The project liases regularly with an advisory group comprising subject specialists involved in the examination development process. Current concerns for the standards of examinations overtime could be helped by an understanding of what makes a question difficult, and thus help in ensuring consistent standards over time, papers and tiers. Dearing's (1996) proposal that a focus on individual questions and their related mark schemes is valuable. The recent outcry about the lowering of standards in examinations needs to be addressed. Currently comparisons are made between candidates performance at grades. This can give an overall picture of standards, but this information does not provide advise on how to address the problem. The analysis of difficulty at question level can provide guidelines on firstly what difficulty actually is, and secondly, how we can more confidently assure that standards in questions are comparable, both within and across syllabuses.

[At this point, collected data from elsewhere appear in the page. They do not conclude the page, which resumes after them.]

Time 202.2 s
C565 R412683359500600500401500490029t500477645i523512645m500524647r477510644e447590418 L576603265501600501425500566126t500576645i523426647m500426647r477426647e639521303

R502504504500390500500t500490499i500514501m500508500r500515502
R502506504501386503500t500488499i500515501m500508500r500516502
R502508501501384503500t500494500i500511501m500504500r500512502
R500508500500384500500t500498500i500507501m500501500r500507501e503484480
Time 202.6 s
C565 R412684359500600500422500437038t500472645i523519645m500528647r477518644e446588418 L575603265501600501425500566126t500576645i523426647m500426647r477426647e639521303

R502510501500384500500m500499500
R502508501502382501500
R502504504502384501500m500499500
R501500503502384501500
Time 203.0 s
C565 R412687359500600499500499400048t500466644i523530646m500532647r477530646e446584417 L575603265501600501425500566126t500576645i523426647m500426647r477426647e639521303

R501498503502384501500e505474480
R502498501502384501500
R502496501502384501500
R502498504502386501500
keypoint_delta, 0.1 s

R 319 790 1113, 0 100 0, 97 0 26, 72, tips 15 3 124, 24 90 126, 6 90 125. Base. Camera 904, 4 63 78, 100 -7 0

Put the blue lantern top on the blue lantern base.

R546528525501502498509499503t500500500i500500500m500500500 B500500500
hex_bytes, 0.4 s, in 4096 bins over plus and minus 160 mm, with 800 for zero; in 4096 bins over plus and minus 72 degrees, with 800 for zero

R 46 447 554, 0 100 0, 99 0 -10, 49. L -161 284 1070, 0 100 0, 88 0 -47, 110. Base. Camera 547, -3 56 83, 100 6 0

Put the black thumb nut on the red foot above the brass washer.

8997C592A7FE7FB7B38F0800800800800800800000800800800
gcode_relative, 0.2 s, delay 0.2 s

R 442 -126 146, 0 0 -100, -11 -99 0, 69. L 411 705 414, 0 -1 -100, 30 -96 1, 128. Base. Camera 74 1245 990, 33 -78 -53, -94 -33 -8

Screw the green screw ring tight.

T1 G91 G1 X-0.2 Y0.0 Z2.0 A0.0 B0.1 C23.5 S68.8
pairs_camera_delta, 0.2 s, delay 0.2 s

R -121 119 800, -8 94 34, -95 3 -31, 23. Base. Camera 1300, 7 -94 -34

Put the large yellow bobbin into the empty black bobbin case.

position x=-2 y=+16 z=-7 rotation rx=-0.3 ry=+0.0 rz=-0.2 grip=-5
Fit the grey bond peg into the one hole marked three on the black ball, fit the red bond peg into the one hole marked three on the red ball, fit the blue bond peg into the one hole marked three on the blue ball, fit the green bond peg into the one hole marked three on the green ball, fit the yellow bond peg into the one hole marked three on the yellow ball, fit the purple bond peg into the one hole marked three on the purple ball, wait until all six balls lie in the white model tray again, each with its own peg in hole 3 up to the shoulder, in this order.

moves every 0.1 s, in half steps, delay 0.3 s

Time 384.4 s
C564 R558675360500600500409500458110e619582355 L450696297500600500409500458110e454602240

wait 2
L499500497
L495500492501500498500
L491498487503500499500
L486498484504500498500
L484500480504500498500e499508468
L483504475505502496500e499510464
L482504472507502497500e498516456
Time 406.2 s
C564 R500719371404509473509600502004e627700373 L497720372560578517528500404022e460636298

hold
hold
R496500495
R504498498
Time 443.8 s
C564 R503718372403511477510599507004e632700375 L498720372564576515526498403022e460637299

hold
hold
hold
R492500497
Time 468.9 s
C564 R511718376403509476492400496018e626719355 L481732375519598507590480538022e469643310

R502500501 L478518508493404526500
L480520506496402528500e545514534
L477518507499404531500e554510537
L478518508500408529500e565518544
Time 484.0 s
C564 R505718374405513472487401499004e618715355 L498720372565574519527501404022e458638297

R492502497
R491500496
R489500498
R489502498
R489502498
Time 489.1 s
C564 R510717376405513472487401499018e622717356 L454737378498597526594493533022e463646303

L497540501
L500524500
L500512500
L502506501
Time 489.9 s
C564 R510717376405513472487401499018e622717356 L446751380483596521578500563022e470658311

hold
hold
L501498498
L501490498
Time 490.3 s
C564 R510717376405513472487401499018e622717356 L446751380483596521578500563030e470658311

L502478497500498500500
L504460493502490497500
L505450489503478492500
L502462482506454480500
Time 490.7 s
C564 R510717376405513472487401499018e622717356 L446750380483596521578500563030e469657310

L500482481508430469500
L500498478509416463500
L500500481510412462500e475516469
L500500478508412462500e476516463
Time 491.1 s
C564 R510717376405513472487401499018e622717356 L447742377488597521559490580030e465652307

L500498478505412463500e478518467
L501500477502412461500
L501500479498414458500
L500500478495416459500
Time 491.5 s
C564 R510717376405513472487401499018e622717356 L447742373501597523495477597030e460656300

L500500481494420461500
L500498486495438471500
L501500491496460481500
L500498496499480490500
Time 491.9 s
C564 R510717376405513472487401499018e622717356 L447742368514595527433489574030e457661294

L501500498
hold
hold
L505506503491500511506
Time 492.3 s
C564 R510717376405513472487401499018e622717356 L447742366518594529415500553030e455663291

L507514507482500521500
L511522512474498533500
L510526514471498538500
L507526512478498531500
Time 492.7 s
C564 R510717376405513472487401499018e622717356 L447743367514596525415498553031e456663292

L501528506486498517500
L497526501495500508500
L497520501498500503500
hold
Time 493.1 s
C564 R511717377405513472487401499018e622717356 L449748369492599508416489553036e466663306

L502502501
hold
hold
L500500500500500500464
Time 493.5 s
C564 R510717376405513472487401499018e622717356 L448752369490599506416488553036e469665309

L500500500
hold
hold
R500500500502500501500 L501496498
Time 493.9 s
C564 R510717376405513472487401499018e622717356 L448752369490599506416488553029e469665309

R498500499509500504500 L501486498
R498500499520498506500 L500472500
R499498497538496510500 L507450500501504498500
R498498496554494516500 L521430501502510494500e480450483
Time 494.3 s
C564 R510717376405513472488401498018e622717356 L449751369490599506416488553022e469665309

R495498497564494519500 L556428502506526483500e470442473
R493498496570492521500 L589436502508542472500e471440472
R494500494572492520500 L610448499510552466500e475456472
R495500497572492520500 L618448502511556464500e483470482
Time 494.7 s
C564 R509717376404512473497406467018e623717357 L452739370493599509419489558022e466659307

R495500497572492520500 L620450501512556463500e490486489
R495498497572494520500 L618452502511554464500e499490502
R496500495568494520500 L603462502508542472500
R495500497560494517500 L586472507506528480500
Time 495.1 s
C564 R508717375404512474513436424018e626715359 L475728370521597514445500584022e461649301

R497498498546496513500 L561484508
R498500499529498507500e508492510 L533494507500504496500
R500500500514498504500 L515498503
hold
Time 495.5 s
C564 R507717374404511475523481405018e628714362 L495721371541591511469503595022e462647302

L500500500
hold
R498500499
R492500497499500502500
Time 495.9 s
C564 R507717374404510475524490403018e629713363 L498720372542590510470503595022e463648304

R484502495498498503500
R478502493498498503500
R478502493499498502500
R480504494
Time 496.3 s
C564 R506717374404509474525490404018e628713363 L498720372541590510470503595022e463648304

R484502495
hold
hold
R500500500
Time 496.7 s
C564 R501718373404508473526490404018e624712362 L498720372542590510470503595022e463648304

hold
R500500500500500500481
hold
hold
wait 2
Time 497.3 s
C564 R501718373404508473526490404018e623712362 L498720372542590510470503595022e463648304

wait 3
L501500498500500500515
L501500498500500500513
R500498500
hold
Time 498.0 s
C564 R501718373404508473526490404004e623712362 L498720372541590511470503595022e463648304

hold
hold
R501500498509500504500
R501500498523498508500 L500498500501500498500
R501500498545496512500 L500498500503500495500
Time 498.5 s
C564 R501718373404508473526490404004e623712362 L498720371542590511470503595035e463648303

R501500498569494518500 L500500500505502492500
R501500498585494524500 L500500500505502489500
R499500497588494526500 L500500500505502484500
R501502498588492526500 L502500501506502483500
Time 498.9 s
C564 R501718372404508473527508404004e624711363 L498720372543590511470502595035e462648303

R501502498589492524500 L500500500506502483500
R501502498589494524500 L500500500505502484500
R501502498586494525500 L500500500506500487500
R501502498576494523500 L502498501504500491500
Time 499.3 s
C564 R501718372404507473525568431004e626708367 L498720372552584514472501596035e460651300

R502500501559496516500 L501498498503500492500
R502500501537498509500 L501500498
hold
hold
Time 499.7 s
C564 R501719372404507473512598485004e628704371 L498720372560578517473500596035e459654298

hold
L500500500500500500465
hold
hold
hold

|1. Stimulus/Concept Difficulty|
|Cross-Subject||Example from maths|
|Degree of familiarity||Degree to which concept is familiar and central to syllabus|
|Abstractness of mode||Degree to which notation is removed from direct representation of quantity.|
|Abstractness of Idea|
|2. Process Difficulty|
|Generalising from data||Mathematical generalisations required; specific (practice) items, types insufficient|
|Selection of data relevant to general theme||Recognition of similarities of new instances to learned e.g. necessary|
|Identification of principles from data||An underlying principle must be derived from specific mathematical examples|
|Applying principle to new data||A given mathematical principle must be applied to an unfamiliar type of example|
|Forming a strategy||Candidate must tailor a strategy from learned principles to solve a problem|
|Composing an answer|
|Cumulative difficulty||Several mathematical operations required for solution|
|Need for monitoring, logical consistency||Errors in bits of computation lead to answers that should be seen to be unreasonable in context of whole task|
|3. Question Difficulty|
|Open/closed response||Correct answers may be arrived at in different ways; strategy lies with candidate|
|Leaders, cues, clues||Question does not cue candidate into particular data or strategy|
|Tailoring of resources||Only raw data provided; unclued selection of relevant data required|
|Provision of answer structure|
1. The ambiguous resources: Five angles in the diagram were already marked with an arc. This seemed to cause problems for candidates trying to "mark clearly" already marked angles. At one point on the diagram both the internal and external angles were marked. This caused problems for candidates trying to label one of these two angles and for examiners trying to reward candidates, as it was often unclear which angle candidates were indicating. This was what an 'invalid' source of difficulty - that is an increase in candidate's ability would not increase their chances of getting the question right.
2. Recall of strategy: It was necessary that candidates could recall their schema for 'reflex angle'. Candidates who could not recall what they needed to know about reflex angles could not succeed. This source of difficulty was valid.
3. The context of the question: The statement 'This shape is called an arrow head' served no purpose. This was an invalid source of difficulty.
This question is hypothesised to be easier than the original question because the ambiguity of the angle labels has been removed. Invalid difficulty has been removed.